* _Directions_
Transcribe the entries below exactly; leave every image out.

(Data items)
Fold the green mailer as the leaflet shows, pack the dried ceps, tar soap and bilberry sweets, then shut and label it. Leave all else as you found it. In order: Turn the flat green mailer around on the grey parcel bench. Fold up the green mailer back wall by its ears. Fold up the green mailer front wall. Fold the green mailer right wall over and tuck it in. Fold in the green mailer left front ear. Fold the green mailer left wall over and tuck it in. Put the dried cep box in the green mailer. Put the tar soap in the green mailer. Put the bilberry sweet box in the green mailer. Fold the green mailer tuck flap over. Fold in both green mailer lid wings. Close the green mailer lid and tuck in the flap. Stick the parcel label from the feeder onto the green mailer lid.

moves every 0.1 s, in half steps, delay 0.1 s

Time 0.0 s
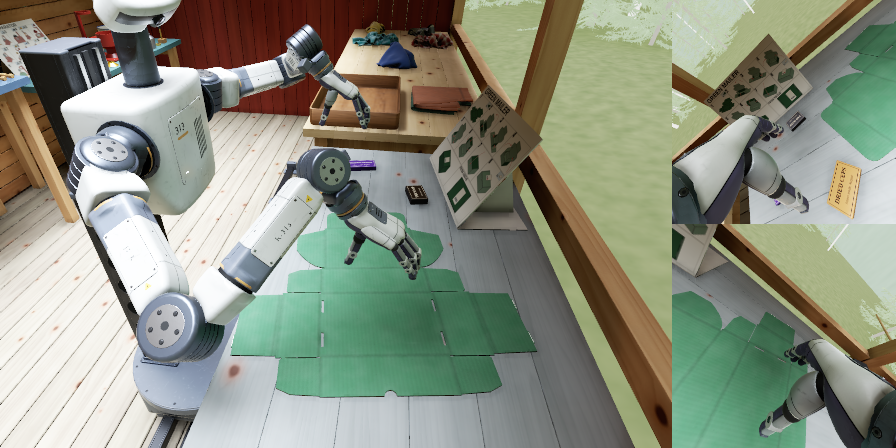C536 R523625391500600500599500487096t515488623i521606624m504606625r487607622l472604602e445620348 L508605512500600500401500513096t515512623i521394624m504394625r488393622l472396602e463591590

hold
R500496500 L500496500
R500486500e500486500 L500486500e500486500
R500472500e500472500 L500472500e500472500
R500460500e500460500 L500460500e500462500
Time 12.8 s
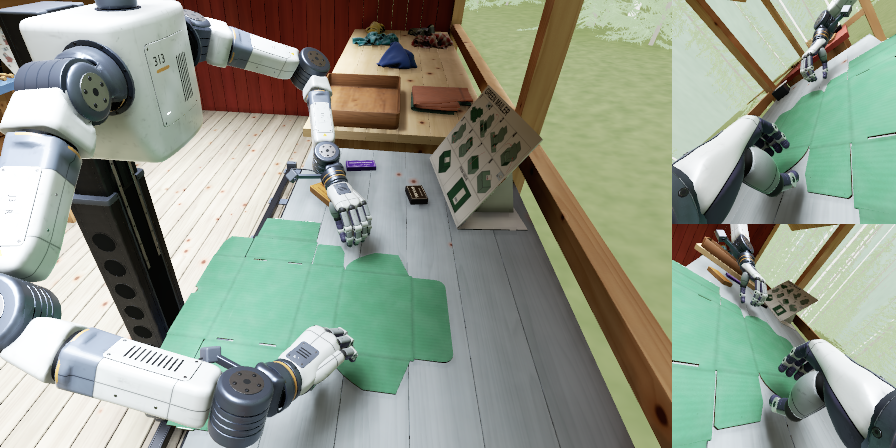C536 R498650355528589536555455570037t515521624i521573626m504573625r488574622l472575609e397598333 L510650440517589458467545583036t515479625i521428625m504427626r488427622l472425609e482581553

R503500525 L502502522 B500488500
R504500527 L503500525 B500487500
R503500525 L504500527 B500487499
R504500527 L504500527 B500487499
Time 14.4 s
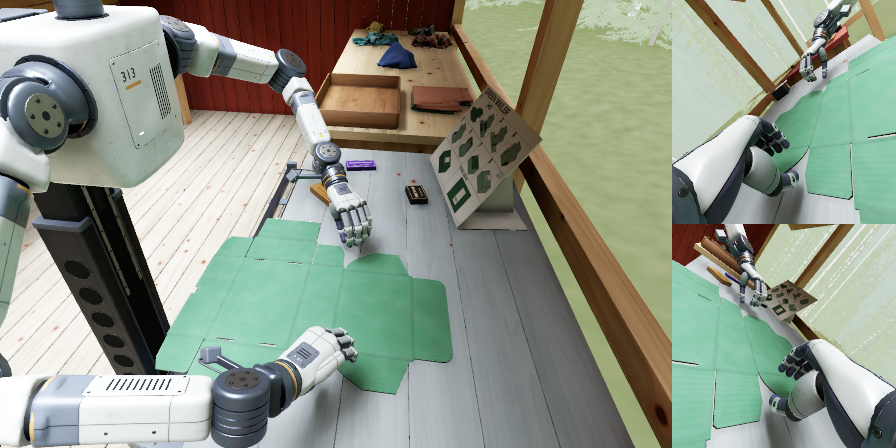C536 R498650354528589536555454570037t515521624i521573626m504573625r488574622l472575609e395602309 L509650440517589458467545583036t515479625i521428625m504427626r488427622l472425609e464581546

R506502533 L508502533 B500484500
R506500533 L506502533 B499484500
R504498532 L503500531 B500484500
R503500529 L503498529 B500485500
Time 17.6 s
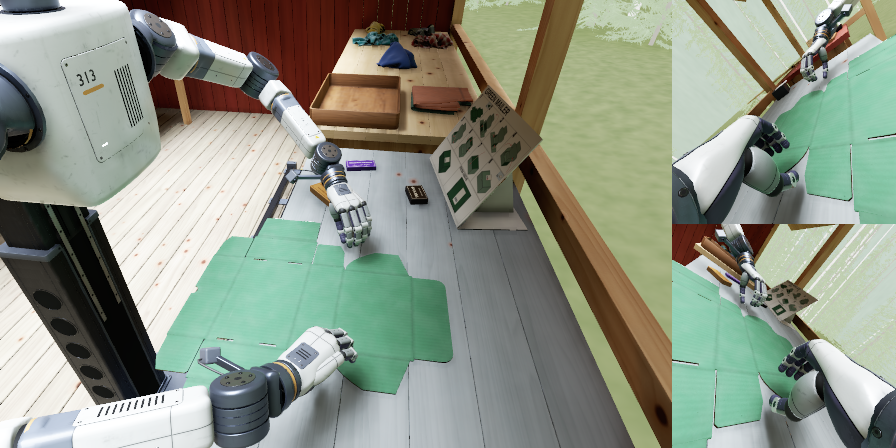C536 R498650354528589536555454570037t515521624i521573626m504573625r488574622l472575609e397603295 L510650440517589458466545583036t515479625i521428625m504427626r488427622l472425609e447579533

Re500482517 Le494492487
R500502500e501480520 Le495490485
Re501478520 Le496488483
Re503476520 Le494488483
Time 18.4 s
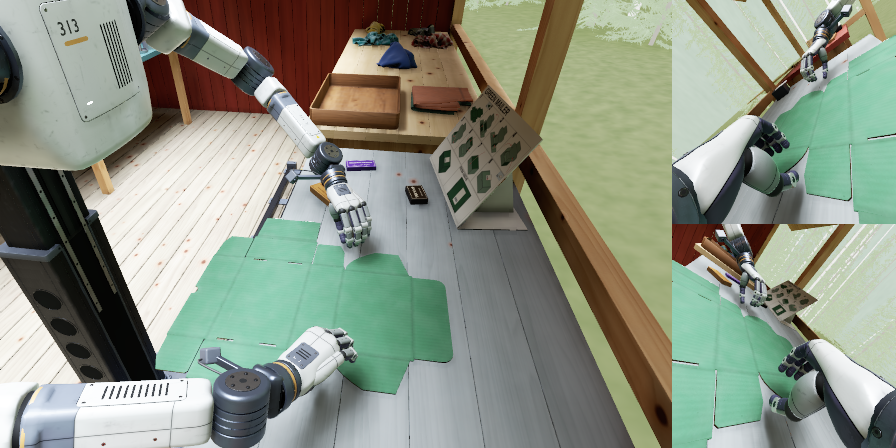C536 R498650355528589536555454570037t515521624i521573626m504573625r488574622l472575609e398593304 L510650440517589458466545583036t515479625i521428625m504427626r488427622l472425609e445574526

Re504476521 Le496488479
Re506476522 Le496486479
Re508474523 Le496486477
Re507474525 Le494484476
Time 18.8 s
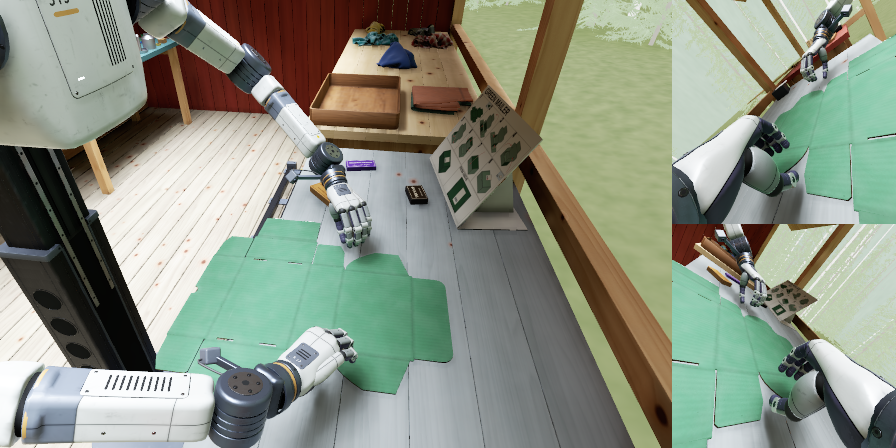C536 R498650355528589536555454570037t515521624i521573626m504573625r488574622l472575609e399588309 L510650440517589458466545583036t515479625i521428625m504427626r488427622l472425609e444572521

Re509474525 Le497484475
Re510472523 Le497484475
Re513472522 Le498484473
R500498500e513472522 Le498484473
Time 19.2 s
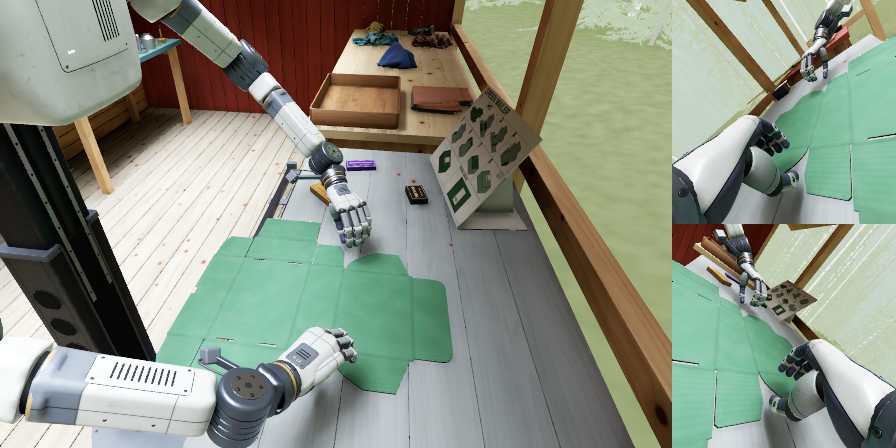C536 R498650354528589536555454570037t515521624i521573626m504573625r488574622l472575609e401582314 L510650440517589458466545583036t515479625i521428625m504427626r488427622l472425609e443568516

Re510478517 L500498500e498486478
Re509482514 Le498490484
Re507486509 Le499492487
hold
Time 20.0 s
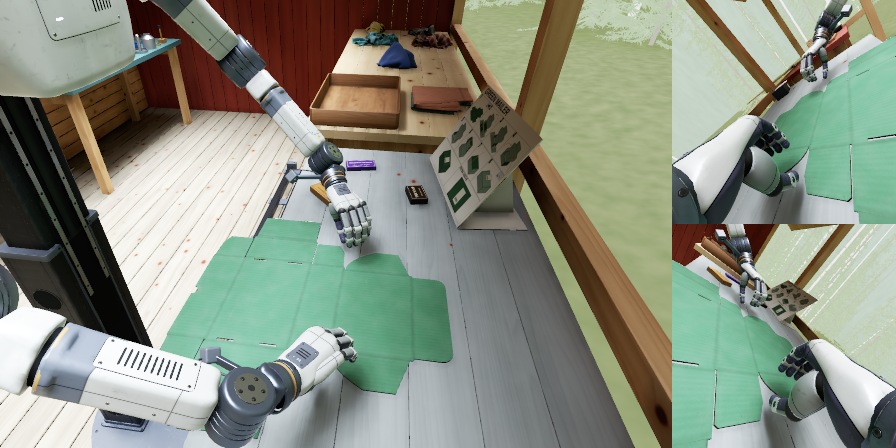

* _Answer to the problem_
Fold the green mailer as the leaflet shows, pack the dried ceps, tar soap and bilberry sweets, then shut and label it. Leave all else as you found it. In order: Turn the flat green mailer around on the grey parcel bench. Fold up the green mailer back wall by its ears. Fold up the green mailer front wall. Fold the green mailer right wall over and tuck it in. Fold in the green mailer left front ear. Fold the green mailer left wall over and tuck it in. Put the dried cep box in the green mailer. Put the tar soap in the green mailer. Put the bilberry sweet box in the green mailer. Fold the green mailer tuck flap over. Fold in both green mailer lid wings. Close the green mailer lid and tuck in the flap. Stick the parcel label from the feeder onto the green mailer lid.

moves every 0.1 s, in half steps, delay 0.1 s

Time 0.0 s
C536 R523625391500600500599500487096t515488623i521606624m504606625r487607622l472604602e445620348 L508605512500600500401500513096t515512623i521394624m504394625r488393622l472396602e463591590

hold
R500496500 L500496500
R500486500e500486500 L500486500e500486500
R500472500e500472500 L500472500e500472500
R500460500e500460500 L500460500e500462500
Time 12.8 s
C536 R498650355528589536555455570037t515521624i521573626m504573625r488574622l472575609e397598333 L510650440517589458467545583036t515479625i521428625m504427626r488427622l472425609e482581553

R503500525 L502502522 B500488500
R504500527 L503500525 B500487500
R503500525 L504500527 B500487499
R504500527 L504500527 B500487499
Time 14.4 s
C536 R498650354528589536555454570037t515521624i521573626m504573625r488574622l472575609e395602309 L509650440517589458467545583036t515479625i521428625m504427626r488427622l472425609e464581546

R506502533 L508502533 B500484500
R506500533 L506502533 B499484500
R504498532 L503500531 B500484500
R503500529 L503498529 B500485500
Time 17.6 s
C536 R498650354528589536555454570037t515521624i521573626m504573625r488574622l472575609e397603295 L510650440517589458466545583036t515479625i521428625m504427626r488427622l472425609e447579533

Re500482517 Le494492487
R500502500e501480520 Le495490485
Re501478520 Le496488483
Re503476520 Le494488483
Time 18.4 s
C536 R498650355528589536555454570037t515521624i521573626m504573625r488574622l472575609e398593304 L510650440517589458466545583036t515479625i521428625m504427626r488427622l472425609e445574526

Re504476521 Le496488479
Re506476522 Le496486479
Re508474523 Le496486477
Re507474525 Le494484476
Time 18.8 s
C536 R498650355528589536555454570037t515521624i521573626m504573625r488574622l472575609e399588309 L510650440517589458466545583036t515479625i521428625m504427626r488427622l472425609e444572521

Re509474525 Le497484475
Re510472523 Le497484475
Re513472522 Le498484473
R500498500e513472522 Le498484473
Time 19.2 s
C536 R498650354528589536555454570037t515521624i521573626m504573625r488574622l472575609e401582314 L510650440517589458466545583036t515479625i521428625m504427626r488427622l472425609e443568516

Re510478517 L500498500e498486478
Re509482514 Le498490484
Re507486509 Le499492487
hold
Time 20.0 s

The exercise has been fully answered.